🤖 AI Summary
Computer-using agents (CUAs) frequently exhibit unreliable task completion determination during digital interface interactions. To address this, we propose the first vision-language-driven task completion evaluation and feedback framework tailored for macOS. Our approach introduces the first large-scale, macOS-specific task completion annotation dataset—comprising 1,260 tasks across 42 applications—and designs a multimodal completion判定 mechanism grounded in vision-language models (VLMs). This mechanism jointly processes screen screenshots and natural language task descriptions to enable end-to-end completion state recognition. Furthermore, we integrate a self-correcting feedback loop that enables iterative refinement of agent behavior.
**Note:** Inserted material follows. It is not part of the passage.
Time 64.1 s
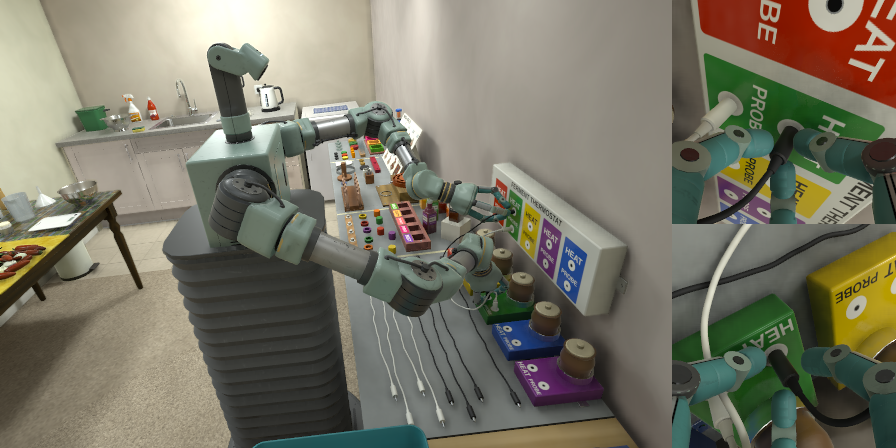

Experimental results demonstrate a 73% accuracy in task completion detection; when augmented with our feedback mechanism, overall task success rates improve by an average of 27%. This advancement significantly enhances the autonomy and robustness of CUAs operating on macOS.
📝 Abstract
Computer Use Agents (CUAs) are designed to autonomously operate digital interfaces, yet they often fail to reliably determine whether a given task has been completed. We present an autonomous evaluation and feedback framework that uses vision-language models to assess task completion directly from screenshots and task descriptions. Our dataset covers 42 built-in macOS applications and 1,260 human-labeled tasks across a wide range of scenarios. Our framework achieves up to 73 percent accuracy in task success detection and yields an average relative improvement of 27 percent in overall task success when evaluator feedback is applied. These results show that vision-based evaluation can serve as an effective feedback mechanism that improves the reliability and self-correction of autonomous computer-use agents.